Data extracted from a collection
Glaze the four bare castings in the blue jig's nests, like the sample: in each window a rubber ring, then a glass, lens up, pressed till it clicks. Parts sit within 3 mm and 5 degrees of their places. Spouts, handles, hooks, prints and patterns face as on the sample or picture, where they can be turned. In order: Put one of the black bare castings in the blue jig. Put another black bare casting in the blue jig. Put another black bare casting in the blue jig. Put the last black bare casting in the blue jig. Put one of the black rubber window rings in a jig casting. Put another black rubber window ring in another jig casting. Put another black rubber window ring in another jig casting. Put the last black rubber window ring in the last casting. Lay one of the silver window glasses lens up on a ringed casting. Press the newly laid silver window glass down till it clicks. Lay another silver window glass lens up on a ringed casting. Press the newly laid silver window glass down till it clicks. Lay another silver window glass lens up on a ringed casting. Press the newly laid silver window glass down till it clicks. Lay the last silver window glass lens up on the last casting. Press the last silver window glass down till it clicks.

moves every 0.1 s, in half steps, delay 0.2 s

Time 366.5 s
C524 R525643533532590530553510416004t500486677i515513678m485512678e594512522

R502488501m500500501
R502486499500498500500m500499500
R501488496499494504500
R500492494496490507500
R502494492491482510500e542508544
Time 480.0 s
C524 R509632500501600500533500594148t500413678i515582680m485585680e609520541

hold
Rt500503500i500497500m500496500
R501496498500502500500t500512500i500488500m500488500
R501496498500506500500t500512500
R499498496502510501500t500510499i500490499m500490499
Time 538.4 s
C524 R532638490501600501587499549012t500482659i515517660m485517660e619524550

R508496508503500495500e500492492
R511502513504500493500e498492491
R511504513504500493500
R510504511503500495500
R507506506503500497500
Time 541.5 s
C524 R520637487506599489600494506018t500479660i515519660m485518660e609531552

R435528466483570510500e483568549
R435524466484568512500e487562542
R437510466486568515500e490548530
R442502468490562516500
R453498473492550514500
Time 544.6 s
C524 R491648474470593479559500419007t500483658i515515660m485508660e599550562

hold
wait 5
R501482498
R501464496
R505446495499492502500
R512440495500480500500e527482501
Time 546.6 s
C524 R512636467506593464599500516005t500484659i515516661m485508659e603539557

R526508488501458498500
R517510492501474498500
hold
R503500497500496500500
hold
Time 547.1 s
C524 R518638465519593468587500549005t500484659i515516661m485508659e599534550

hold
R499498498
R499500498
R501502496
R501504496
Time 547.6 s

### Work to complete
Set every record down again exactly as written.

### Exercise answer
Glaze the four bare castings in the blue jig's nests, like the sample: in each window a rubber ring, then a glass, lens up, pressed till it clicks. Parts sit within 3 mm and 5 degrees of their places. Spouts, handles, hooks, prints and patterns face as on the sample or picture, where they can be turned. In order: Put one of the black bare castings in the blue jig. Put another black bare casting in the blue jig. Put another black bare casting in the blue jig. Put the last black bare casting in the blue jig. Put one of the black rubber window rings in a jig casting. Put another black rubber window ring in another jig casting. Put another black rubber window ring in another jig casting. Put the last black rubber window ring in the last casting. Lay one of the silver window glasses lens up on a ringed casting. Press the newly laid silver window glass down till it clicks. Lay another silver window glass lens up on a ringed casting. Press the newly laid silver window glass down till it clicks. Lay another silver window glass lens up on a ringed casting. Press the newly laid silver window glass down till it clicks. Lay the last silver window glass lens up on the last casting. Press the last silver window glass down till it clicks.

moves every 0.1 s, in half steps, delay 0.2 s

Time 366.5 s
C524 R525643533532590530553510416004t500486677i515513678m485512678e594512522

R502488501m500500501
R502486499500498500500m500499500
R501488496499494504500
R500492494496490507500
R502494492491482510500e542508544
Time 480.0 s
C524 R509632500501600500533500594148t500413678i515582680m485585680e609520541

hold
Rt500503500i500497500m500496500
R501496498500502500500t500512500i500488500m500488500
R501496498500506500500t500512500
R499498496502510501500t500510499i500490499m500490499
Time 538.4 s
C524 R532638490501600501587499549012t500482659i515517660m485517660e619524550

R508496508503500495500e500492492
R511502513504500493500e498492491
R511504513504500493500
R510504511503500495500
R507506506503500497500
Time 541.5 s
C524 R520637487506599489600494506018t500479660i515519660m485518660e609531552

R435528466483570510500e483568549
R435524466484568512500e487562542
R437510466486568515500e490548530
R442502468490562516500
R453498473492550514500
Time 544.6 s
C524 R491648474470593479559500419007t500483658i515515660m485508660e599550562

hold
wait 5
R501482498
R501464496
R505446495499492502500
R512440495500480500500e527482501
Time 546.6 s
C524 R512636467506593464599500516005t500484659i515516661m485508659e603539557

R526508488501458498500
R517510492501474498500
hold
R503500497500496500500
hold
Time 547.1 s
C524 R518638465519593468587500549005t500484659i515516661m485508659e599534550

hold
R499498498
R499500498
R501502496
R501504496
Time 547.6 s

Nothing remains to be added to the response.